Sunday, April 5, 2009

Asbestos in the Home ~ Another reason to build an Earthship!

As responsible citizens of Earth, we are obligated to nurture and sustain this planet. In the world of home construction and landscaping, there are many things that should be taken into consideration. Many older homes could need repairs or additional renovations in areas that are susceptible to natural disasters.

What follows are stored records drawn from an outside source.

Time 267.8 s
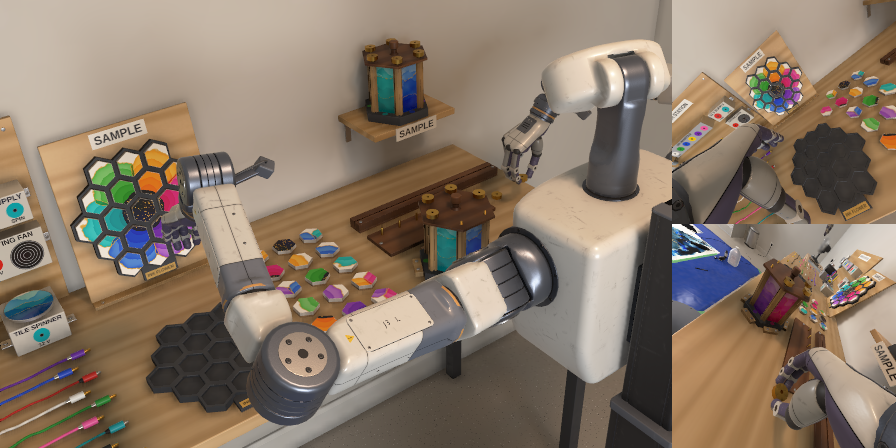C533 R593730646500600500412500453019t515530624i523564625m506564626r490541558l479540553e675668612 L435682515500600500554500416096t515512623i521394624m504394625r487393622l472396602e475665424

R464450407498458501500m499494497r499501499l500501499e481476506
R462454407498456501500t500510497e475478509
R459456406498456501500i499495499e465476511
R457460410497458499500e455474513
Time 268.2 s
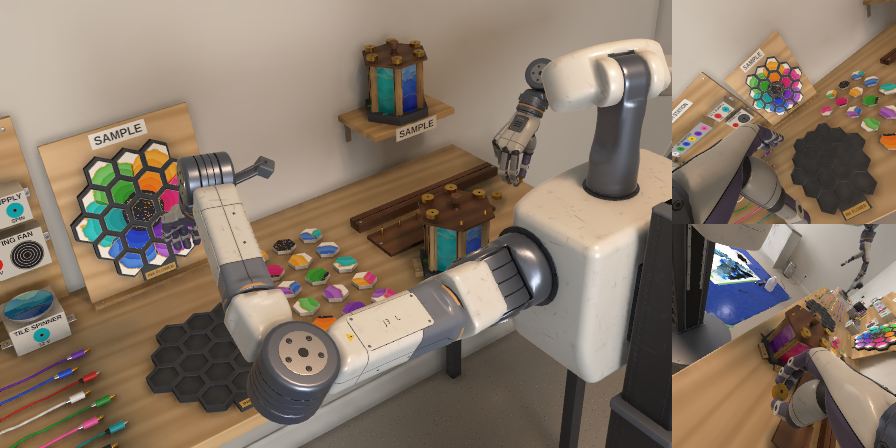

Often appearing in roof shingles, popcorn ceilings, piping and insulation, asbestos became one of the most popular building applications of the 20th century.

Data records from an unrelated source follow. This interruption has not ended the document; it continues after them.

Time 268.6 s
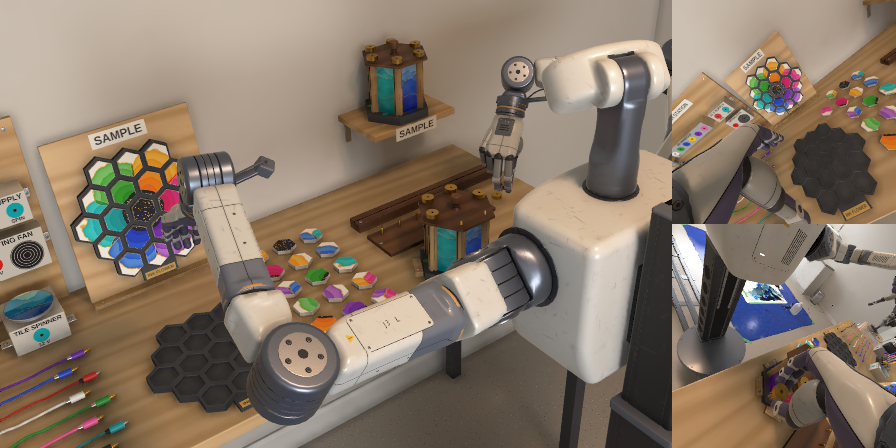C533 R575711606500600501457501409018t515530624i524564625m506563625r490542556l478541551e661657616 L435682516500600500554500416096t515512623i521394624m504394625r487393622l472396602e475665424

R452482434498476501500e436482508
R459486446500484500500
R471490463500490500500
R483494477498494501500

There are many green, Eco-friendly materials that replace the need for asbestos and can reduce energy costs annually. The implementation of Eco-construction and alternative energy solutions will play an important role in the transformation to a healthier and sustainable world.

If you locate any suspected asbestos in the home, most experts suggest leaving it un-disturbed until a home inspector can examine your property, take evaluations and determine the safest course of action. Sometimes the best action is no action at all. Disturbing asbestos in good condition may cause its fibers to be released into the air. However, if removal is necessary, it must be performed by a licensed abatement contractor who is trained in handling hazardous substances.

Long term exposure to damaged airborne asbestos fibers can lead to the development of a severe lung ailment known as pleural mesothelioma. With a latency period that lasts from 20 to 50 years, it isn’t until the later stages of progression when physicians usually are able to accurately diagnose. Mesothelioma prognosis varies from patient to patient, depending on many factors. These include age of diagnosis, latency period and cigarette smoking.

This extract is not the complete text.